Одиночество Kopaбeльникoffa пахло совсем по-другому. Старыми
фотографиями, дешевыми ирисками, нагретыми на солнце сандалиями, бездымным
порохом, дохлыми жуками в спичечном коробке - всем тем, чем забито любое
уважающее себя мальчишеское детство. А Корабельникоff, несмотря на седины,
состояние и пивную компанию собственного имени, до самого последнего времени
оставался мальчишкой. И это тоже тащило Никиту в дом Корабельникоffa - как
на аркане. Детство Никиты-младшего было похоже на Корабельникоffcкoe, даром
что их разделяли десятки лет...
А с приходом Мариночки все это исчезло. И, похоже, навсегда.
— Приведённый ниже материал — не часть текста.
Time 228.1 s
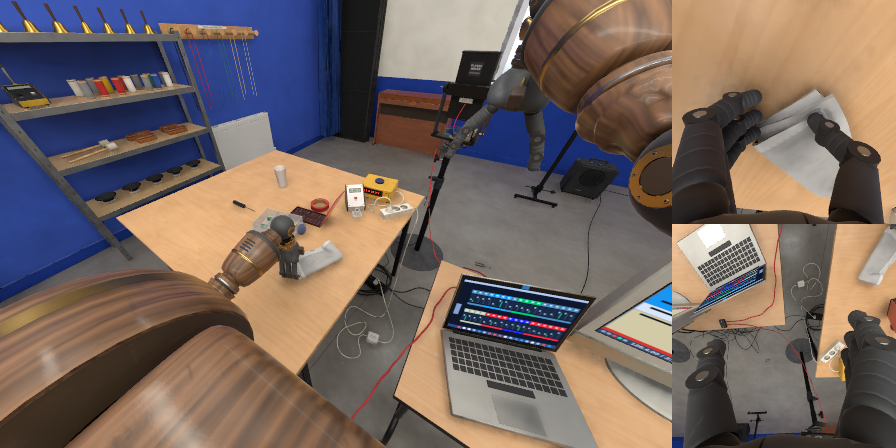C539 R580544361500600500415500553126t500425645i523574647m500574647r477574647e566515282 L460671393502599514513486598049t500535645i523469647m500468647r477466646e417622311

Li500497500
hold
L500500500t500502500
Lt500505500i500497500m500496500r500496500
Осев здесь, она забила все поры квартиры принадлежащими только ей
запахами. Она рассовала их по углам, она ловко пометила территорию, и теперь
все эти запахи, подобно минам-растяжкам, грозно предупреждали: "Не влезай -
убьет". Нет, это были совсем не те традиционные запахи, которые шлейфом
тянутся за любой женщиной. Не духи, не гели, не дезодоранты, не свежевымытые
волосы, не свежесшитые платья, совсем нет. Здесь пахло телом. Телом - и
больше ничем. Родинками, кожей, потом, спермой, поцелуями, бритым лобком,
искусанными губами, задохнувшимся в предвосхищении оргазма стоном. Этот
запах вызывал самые порочные желания, толкал на самые безумные поступки,
лишал сил и ускользал от возмездия. Но, странное дело, в столь первобытном,
животном торжестве тела было что-то религиозное, впору секту организовывать
и молиться до одурения на фалоимитатор. Никиту даже пот прошиб от такой
термоядерной смеси борделя и исповедальни. Но не ей же исповедоваться,
медноволосой порно-аббатисе! В длиннющей футболке, с голыми стройными ногам.
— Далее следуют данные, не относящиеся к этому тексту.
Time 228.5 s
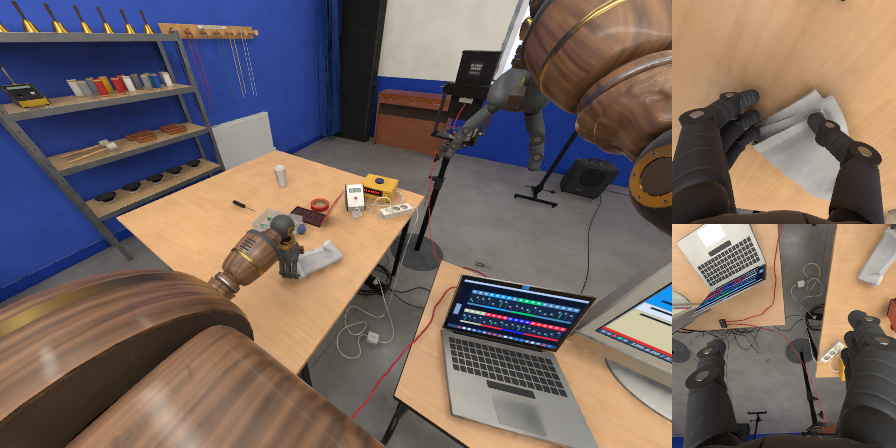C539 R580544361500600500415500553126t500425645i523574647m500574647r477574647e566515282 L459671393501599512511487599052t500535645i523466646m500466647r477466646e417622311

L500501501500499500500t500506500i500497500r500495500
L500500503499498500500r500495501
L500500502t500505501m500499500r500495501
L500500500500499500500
Никита вперился взглядом в эту проклятую футболку с целым выводком
мультяшных щенков-далматинов. Под футболкой ничего не было, Никита мог бы в
этом поклясться - ничего, кроме бесстыже выпирающих сосков и такого же
бесстыжего провала живота. Черт, когда-то давно, в счастливом, осененном
Никитой-младшим прошлом, Инга тоже любила ходить в длинных футболках. Его
футболках. Это теперь она носит глухие платья под ворот, снять которые можно
разве что вместе с кожей... А когда-то... Когда-то в их спальне тоже
пахло...
Нет, у них все было не так, совсем не так. Любовь, вот что это было.